Oyelowo holds great acclaim as an actor with roles in the likes of Selma, A United Kingdom and Queen Of Katwe amongst his very best work. The Water Man is a left-field choice for a debut behind the camera, but a welcomed one. It is clear where his inspiration has come from for The Water Man; everything from E.T. lunchboxes to a Drew Struzan-like one-sheet promotional poster for the film point to the ’80s family classics from the likes of Spielberg and Zemeckis, but there’s also a wonderful uniqueness to his debut work, too.
Chavis is excellent as the young protagonist, while Miller as tearaway Jo is also superb. Oyelowo fills supporting roles with Rosario Dawson as Gunner’s illness-stricken, loving mother, while Alfred Molina shows up as the hermit-like local with all the knowledge of the legend of The Water Man who might just exist. It has a Big Fish feel too it, crossed with Stand By Me and, of course, the aforementioned E.T. – The Extra Terrestrial, though in a slightly looser form.
Oyelowo, as director, gets the tone spot-on, the audience willing on Gunner on his journey of hope. There are laughs in the right places, thrills and spills – though definitely targeted toward the older audience members in that ‘family’ bracket. The final scenes are particularly frightening. There are also many tender moments that will definitely get you reaching for the hankies, Emma Needell’s exceptional script, exploring family bonds, the threat of loss and the realisation when you are younger that your parents are not immortal.

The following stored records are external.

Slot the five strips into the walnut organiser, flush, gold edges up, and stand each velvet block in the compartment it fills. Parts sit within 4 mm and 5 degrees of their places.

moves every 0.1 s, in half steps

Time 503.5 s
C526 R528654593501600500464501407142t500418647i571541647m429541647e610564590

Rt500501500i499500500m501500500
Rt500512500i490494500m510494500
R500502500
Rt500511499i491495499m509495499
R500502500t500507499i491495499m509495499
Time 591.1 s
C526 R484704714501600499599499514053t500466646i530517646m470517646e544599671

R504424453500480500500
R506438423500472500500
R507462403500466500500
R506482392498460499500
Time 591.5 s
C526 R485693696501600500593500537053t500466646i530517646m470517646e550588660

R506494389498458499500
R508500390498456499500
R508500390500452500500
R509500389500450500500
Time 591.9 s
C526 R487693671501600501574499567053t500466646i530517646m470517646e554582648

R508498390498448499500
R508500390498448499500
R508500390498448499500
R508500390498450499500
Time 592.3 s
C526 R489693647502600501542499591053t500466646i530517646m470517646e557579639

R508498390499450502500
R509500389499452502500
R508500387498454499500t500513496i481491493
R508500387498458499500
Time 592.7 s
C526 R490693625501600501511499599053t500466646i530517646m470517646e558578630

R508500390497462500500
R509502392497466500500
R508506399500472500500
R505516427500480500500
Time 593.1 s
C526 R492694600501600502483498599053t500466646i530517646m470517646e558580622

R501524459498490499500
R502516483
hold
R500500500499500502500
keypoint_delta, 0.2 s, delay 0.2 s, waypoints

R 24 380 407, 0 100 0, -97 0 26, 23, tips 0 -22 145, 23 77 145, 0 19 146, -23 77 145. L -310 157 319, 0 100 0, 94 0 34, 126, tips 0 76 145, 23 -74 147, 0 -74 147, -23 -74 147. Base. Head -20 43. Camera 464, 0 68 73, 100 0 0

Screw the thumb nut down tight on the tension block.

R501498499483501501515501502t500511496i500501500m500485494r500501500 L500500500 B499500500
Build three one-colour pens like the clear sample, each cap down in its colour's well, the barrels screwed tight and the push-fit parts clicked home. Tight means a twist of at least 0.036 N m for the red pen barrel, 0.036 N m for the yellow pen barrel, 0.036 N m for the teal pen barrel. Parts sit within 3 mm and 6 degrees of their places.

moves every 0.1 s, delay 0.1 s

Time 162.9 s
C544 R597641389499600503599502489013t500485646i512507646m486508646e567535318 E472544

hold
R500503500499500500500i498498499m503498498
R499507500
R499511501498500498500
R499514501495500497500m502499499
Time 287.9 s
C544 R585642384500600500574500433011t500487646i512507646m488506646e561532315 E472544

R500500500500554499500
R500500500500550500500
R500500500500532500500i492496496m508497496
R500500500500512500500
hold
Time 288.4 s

It doesn’t use any fancy special effects, though there is some wonderful use of traditional animation. I really this film. The ending slightly let down proceedings for me and I was left a little underwhelmed. That said, it didn’t ruin the enjoyment of the rest of the film and I walked away fulfilled.
It might not be for the really young audience but for the 8-10 year olds-plus, it’s absolutely perfect. A dramatic, throwback to the eighties films that the filmmakers clearly love, and if you too grew up on the likes of The Goonies, Explorers and Flight Of The Navigator, to name just a few, I think you’ll dig it as much as the kids, too.
The Water Man
Paul Heath
Summary
A brilliantly told family adventure with all the right movies. It’s exciting, emotional, full of adventure and features a wonderful cast. A fantastic family drama and massive nostalgic gem in a genre that David Oyelowo has a clear love for.